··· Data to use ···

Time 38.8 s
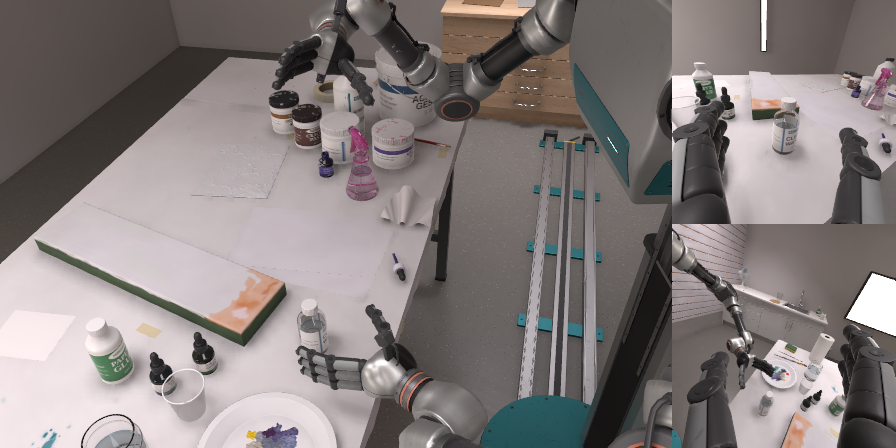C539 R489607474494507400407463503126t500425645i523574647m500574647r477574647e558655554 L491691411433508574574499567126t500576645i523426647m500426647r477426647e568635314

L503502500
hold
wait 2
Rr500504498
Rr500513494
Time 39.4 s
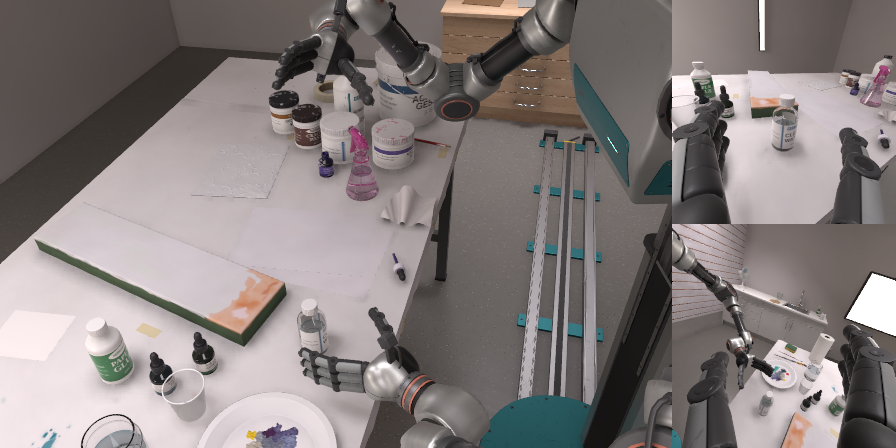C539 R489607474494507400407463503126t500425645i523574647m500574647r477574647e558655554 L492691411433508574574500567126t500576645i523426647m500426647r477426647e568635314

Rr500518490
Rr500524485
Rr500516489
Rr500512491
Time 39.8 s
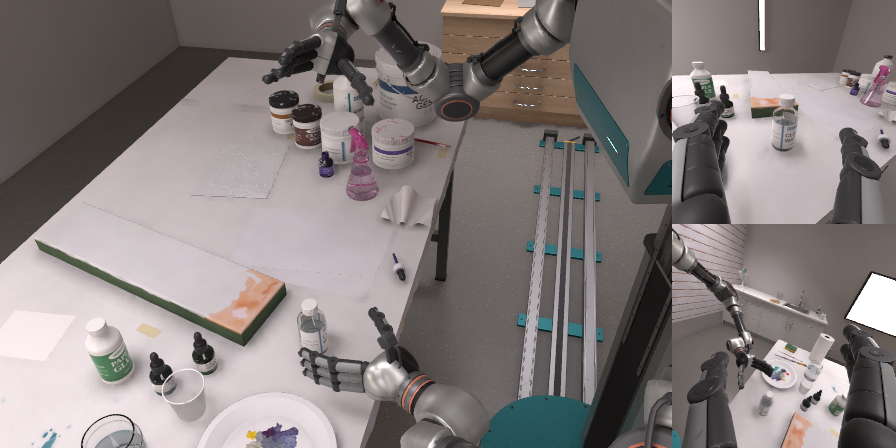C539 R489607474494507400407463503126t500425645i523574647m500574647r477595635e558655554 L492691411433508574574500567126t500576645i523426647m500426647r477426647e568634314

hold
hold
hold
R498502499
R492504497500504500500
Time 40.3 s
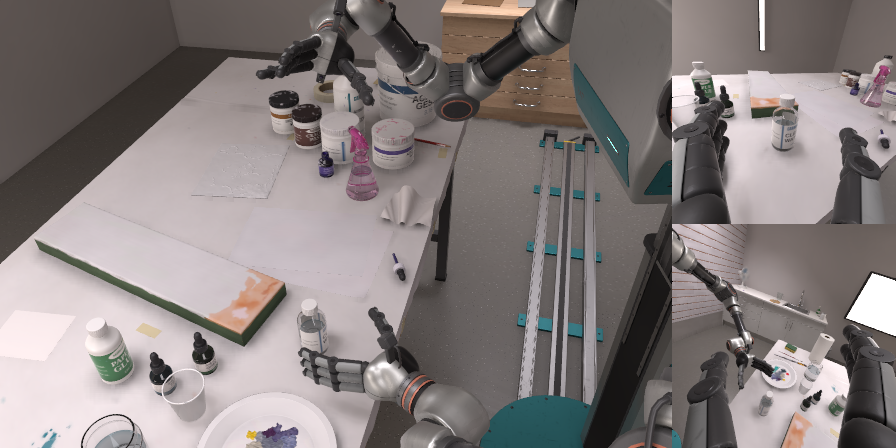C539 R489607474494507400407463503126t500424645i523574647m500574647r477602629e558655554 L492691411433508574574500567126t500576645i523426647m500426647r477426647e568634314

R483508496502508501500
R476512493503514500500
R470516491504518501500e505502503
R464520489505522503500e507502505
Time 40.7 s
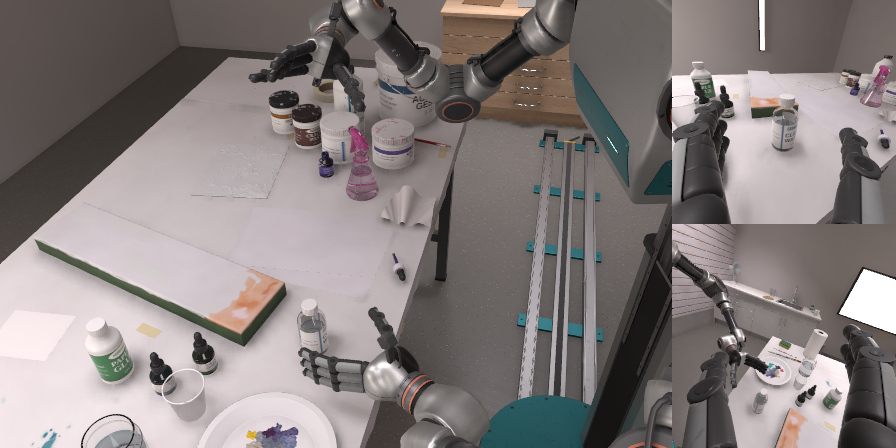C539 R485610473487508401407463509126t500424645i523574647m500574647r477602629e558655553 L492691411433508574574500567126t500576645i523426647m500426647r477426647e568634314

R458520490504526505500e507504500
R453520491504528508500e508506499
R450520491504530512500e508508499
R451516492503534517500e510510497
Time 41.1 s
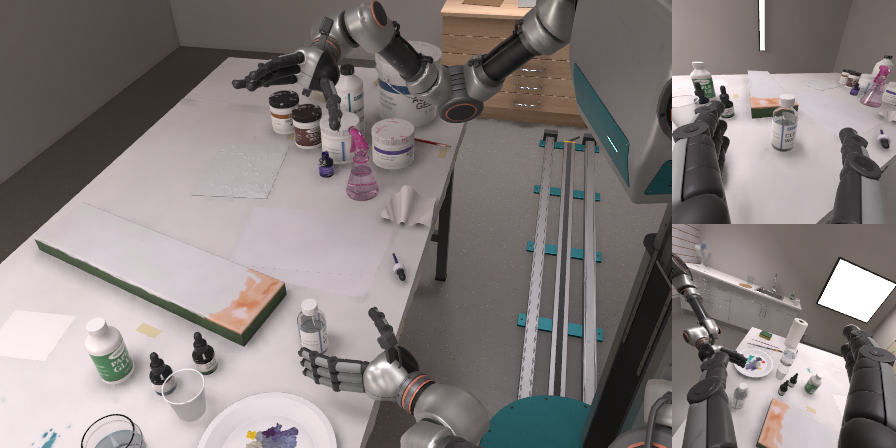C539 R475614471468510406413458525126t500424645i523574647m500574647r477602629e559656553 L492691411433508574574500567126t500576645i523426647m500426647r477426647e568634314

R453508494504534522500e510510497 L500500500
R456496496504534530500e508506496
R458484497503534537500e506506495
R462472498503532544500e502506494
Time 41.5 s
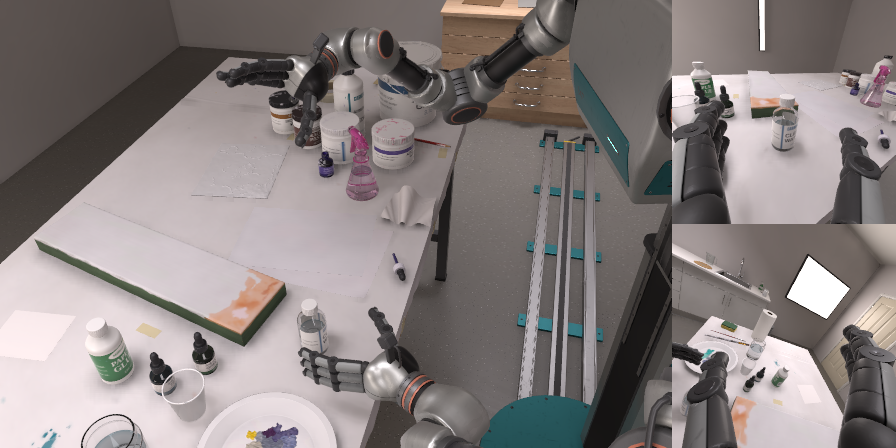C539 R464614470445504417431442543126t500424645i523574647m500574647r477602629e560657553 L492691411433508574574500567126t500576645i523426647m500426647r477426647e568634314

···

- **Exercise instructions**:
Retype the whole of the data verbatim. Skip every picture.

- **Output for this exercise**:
Time 38.8 s
C539 R489607474494507400407463503126t500425645i523574647m500574647r477574647e558655554 L491691411433508574574499567126t500576645i523426647m500426647r477426647e568635314

L503502500
hold
wait 2
Rr500504498
Rr500513494
Time 39.4 s
C539 R489607474494507400407463503126t500425645i523574647m500574647r477574647e558655554 L492691411433508574574500567126t500576645i523426647m500426647r477426647e568635314

Rr500518490
Rr500524485
Rr500516489
Rr500512491
Time 39.8 s
C539 R489607474494507400407463503126t500425645i523574647m500574647r477595635e558655554 L492691411433508574574500567126t500576645i523426647m500426647r477426647e568634314

hold
hold
hold
R498502499
R492504497500504500500
Time 40.3 s
C539 R489607474494507400407463503126t500424645i523574647m500574647r477602629e558655554 L492691411433508574574500567126t500576645i523426647m500426647r477426647e568634314

R483508496502508501500
R476512493503514500500
R470516491504518501500e505502503
R464520489505522503500e507502505
Time 40.7 s
C539 R485610473487508401407463509126t500424645i523574647m500574647r477602629e558655553 L492691411433508574574500567126t500576645i523426647m500426647r477426647e568634314

R458520490504526505500e507504500
R453520491504528508500e508506499
R450520491504530512500e508508499
R451516492503534517500e510510497
Time 41.1 s
C539 R475614471468510406413458525126t500424645i523574647m500574647r477602629e559656553 L492691411433508574574500567126t500576645i523426647m500426647r477426647e568634314

R453508494504534522500e510510497 L500500500
R456496496504534530500e508506496
R458484497503534537500e506506495
R462472498503532544500e502506494
Time 41.5 s
C539 R464614470445504417431442543126t500424645i523574647m500574647r477602629e560657553 L492691411433508574574500567126t500576645i523426647m500426647r477426647e568634314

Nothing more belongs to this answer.